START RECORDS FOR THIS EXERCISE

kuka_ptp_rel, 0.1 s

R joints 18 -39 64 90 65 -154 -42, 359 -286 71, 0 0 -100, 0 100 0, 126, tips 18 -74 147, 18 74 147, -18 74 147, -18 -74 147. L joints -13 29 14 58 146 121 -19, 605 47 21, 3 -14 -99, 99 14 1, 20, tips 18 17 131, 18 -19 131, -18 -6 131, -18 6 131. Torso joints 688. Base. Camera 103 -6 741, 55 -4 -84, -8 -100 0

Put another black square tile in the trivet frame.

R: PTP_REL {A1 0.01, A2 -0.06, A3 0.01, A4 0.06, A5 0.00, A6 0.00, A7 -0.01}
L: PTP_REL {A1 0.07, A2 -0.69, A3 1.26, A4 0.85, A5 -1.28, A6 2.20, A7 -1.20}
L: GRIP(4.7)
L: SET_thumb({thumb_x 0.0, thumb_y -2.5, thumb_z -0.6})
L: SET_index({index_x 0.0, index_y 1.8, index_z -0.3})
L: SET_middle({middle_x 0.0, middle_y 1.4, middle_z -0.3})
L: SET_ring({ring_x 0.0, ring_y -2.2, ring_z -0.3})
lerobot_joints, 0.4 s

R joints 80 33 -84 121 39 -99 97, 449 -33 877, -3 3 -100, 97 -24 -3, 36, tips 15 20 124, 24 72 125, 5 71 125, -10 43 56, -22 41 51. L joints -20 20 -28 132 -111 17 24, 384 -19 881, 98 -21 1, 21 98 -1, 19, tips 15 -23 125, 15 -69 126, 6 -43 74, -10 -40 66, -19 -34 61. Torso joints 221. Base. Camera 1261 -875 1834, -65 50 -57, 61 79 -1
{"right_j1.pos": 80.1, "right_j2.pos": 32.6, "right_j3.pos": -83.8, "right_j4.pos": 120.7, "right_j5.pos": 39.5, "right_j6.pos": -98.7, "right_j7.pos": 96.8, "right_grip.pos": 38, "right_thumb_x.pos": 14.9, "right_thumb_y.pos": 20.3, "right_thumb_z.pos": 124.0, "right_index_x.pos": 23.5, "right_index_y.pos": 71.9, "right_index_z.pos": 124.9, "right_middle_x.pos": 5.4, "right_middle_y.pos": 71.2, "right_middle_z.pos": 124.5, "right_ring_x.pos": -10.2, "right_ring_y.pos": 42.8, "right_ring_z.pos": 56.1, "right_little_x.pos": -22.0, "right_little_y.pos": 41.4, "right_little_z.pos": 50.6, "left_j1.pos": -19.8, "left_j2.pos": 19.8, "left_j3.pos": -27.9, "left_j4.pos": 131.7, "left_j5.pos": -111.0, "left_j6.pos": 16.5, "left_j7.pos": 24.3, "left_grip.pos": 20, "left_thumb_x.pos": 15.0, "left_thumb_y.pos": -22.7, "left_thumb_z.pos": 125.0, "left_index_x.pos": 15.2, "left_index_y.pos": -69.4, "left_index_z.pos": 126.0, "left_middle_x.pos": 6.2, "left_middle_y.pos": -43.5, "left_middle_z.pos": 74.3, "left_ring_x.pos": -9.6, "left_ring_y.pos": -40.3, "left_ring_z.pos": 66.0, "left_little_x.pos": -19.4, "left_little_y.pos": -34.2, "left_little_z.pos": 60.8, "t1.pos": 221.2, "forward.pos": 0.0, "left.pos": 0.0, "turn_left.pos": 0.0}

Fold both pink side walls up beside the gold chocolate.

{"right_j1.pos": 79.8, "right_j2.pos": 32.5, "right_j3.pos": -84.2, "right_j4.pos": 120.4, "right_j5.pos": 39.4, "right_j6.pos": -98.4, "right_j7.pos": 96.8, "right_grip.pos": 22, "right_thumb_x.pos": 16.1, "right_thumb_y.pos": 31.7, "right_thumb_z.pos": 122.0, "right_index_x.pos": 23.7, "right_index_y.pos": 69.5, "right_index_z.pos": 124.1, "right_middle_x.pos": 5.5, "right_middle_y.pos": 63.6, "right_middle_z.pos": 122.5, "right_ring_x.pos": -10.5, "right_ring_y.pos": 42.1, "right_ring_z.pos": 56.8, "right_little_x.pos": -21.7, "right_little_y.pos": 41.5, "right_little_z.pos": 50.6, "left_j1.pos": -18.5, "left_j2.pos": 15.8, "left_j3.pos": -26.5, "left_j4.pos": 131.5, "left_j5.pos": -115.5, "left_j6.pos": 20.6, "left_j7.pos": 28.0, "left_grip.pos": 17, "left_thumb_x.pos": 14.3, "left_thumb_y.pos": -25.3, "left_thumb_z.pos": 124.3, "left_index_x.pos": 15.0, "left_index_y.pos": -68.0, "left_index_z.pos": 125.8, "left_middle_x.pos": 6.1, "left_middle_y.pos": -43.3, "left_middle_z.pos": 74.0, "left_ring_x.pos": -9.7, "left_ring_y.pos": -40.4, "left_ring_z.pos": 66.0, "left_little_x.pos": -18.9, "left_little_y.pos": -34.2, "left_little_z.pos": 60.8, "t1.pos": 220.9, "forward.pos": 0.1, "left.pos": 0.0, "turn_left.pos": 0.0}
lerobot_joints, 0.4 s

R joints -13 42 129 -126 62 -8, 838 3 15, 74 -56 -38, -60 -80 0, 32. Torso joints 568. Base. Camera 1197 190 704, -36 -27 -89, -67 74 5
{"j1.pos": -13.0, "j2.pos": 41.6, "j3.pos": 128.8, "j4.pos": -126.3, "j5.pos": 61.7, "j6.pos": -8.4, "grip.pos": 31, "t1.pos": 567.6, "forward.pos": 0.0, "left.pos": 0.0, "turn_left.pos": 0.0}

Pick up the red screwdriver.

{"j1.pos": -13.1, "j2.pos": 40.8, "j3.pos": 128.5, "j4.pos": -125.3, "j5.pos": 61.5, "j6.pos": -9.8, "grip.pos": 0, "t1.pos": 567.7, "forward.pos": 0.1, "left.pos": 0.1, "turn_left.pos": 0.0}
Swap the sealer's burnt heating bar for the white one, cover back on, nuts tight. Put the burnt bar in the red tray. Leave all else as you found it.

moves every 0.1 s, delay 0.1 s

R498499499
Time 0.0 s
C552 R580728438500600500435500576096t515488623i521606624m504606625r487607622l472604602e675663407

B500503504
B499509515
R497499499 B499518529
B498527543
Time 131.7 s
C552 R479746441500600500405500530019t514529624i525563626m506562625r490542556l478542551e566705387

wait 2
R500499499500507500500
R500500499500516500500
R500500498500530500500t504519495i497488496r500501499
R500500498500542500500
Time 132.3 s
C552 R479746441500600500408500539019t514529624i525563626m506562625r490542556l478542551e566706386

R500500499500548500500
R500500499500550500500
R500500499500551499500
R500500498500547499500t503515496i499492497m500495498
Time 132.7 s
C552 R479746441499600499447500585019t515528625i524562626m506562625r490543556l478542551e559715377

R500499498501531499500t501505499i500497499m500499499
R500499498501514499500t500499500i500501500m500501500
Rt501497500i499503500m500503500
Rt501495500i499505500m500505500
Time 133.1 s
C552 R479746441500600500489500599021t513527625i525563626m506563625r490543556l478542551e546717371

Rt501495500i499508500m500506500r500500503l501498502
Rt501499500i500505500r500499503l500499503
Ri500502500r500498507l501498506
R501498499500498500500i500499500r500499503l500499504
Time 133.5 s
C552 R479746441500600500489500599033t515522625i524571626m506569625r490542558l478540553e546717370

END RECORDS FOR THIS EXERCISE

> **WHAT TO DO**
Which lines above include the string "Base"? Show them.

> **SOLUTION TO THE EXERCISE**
R joints 18 -39 64 90 65 -154 -42, 359 -286 71, 0 0 -100, 0 100 0, 126, tips 18 -74 147, 18 74 147, -18 74 147, -18 -74 147. L joints -13 29 14 58 146 121 -19, 605 47 21, 3 -14 -99, 99 14 1, 20, tips 18 17 131, 18 -19 131, -18 -6 131, -18 6 131. Torso joints 688. Base. Camera 103 -6 741, 55 -4 -84, -8 -100 0
R joints 80 33 -84 121 39 -99 97, 449 -33 877, -3 3 -100, 97 -24 -3, 36, tips 15 20 124, 24 72 125, 5 71 125, -10 43 56, -22 41 51. L joints -20 20 -28 132 -111 17 24, 384 -19 881, 98 -21 1, 21 98 -1, 19, tips 15 -23 125, 15 -69 126, 6 -43 74, -10 -40 66, -19 -34 61. Torso joints 221. Base. Camera 1261 -875 1834, -65 50 -57, 61 79 -1
R joints -13 42 129 -126 62 -8, 838 3 15, 74 -56 -38, -60 -80 0, 32. Torso joints 568. Base. Camera 1197 190 704, -36 -27 -89, -67 74 5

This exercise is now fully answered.